AI tools like computer vision and natural language processing can significantly enhance security. It’s a lot harder to fake someone’s vocal pitch than it is to hack their password, and it’s harder still to mimic their eye’s unique patterns. Many such systems that use facial recognition to verify customers via selfies are already in use. They’ll only become more sophisticated and secure as AI systems are able to analyze people’s faces, voices, eyes, and even their behavioral patterns simultaneously to determine if people are who they say they are.

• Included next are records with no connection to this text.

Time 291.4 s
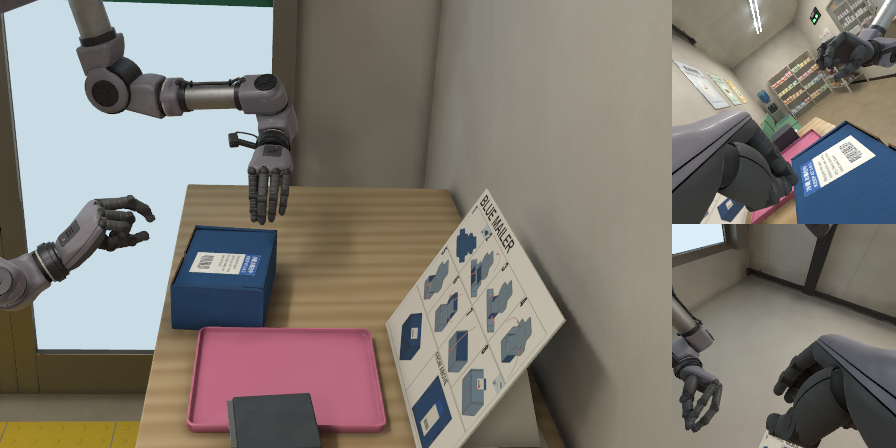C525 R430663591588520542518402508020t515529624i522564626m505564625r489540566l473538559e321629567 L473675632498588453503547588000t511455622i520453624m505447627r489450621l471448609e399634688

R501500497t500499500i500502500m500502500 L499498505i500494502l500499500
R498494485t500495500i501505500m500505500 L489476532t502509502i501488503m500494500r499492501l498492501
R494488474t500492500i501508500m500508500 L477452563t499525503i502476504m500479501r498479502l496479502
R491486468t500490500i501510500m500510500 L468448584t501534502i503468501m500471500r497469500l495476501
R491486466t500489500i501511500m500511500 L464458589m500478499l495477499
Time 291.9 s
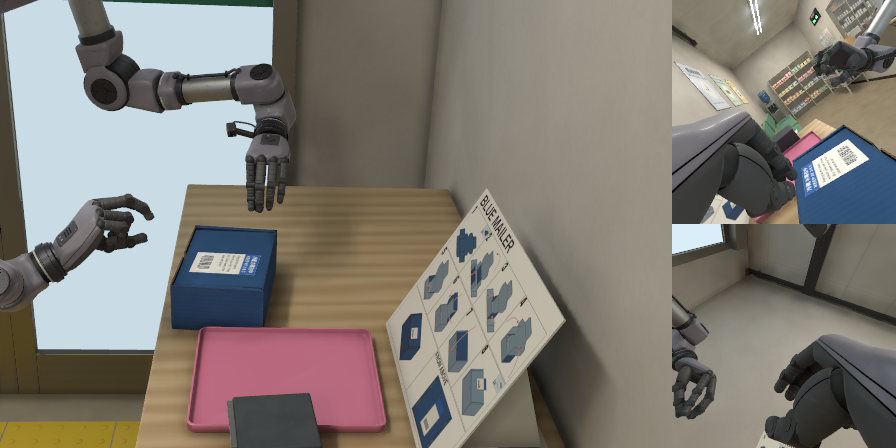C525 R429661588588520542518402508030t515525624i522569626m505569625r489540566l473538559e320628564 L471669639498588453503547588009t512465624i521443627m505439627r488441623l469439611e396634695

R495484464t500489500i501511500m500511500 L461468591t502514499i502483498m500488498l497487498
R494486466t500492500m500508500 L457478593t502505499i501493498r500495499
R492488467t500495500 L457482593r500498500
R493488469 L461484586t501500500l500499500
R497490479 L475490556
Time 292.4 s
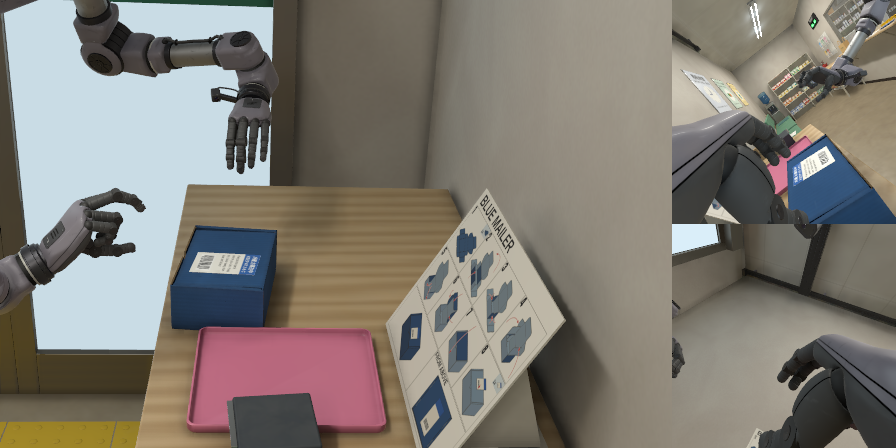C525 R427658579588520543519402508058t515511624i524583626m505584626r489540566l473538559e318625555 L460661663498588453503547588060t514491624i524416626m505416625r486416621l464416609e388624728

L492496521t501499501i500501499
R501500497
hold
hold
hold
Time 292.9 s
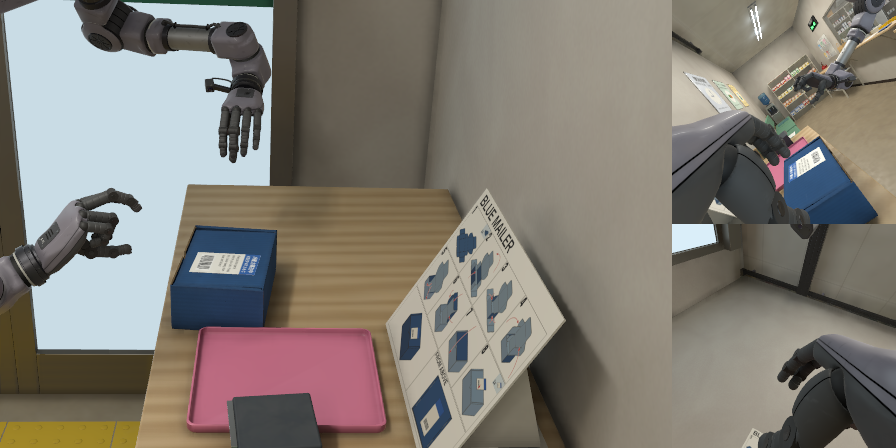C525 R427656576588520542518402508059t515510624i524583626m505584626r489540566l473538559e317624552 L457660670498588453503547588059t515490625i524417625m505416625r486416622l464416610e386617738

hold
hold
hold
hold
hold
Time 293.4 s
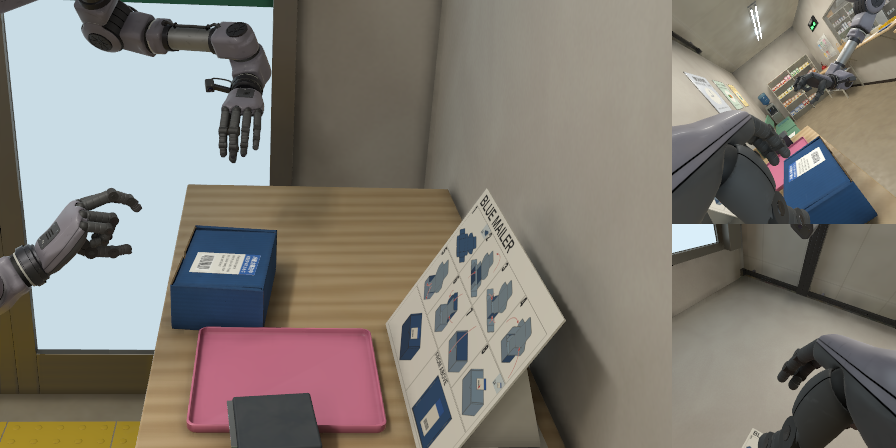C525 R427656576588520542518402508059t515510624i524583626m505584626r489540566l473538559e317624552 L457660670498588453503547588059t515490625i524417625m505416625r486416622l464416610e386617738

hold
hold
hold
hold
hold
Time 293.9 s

AI is shaping up to be a formidable tool for fighting cyberattacks, which represent a growing threat in areas such as healthcare, finance, and insurance. Hackers who steal people’s personal data can use it to access their financial accounts and commit insurance fraud, wreaking havoc in victims’ lives. AI systems learn to spot anomalies in databases and transactions, and they can run 24/7, so there’s no downtime when hackers can easily break in.

Given the enormous amount of data generated every day, human efforts must be augmented by AI to truly defend against cyber criminals. This is an increasingly relevant use of the technology, particularly as more and more companies store consumer data digitally and conduct financial transactions online.

Although artificial intelligence has existed as an idea for more than seven decades, we’re only beginning to see its power and potential. The tools built on technologies such as machine and deep learning will transform workplaces and even how we think about our careers and lives. With advanced AI on their side, the businesses of the future can be more productive, efficient, and secure.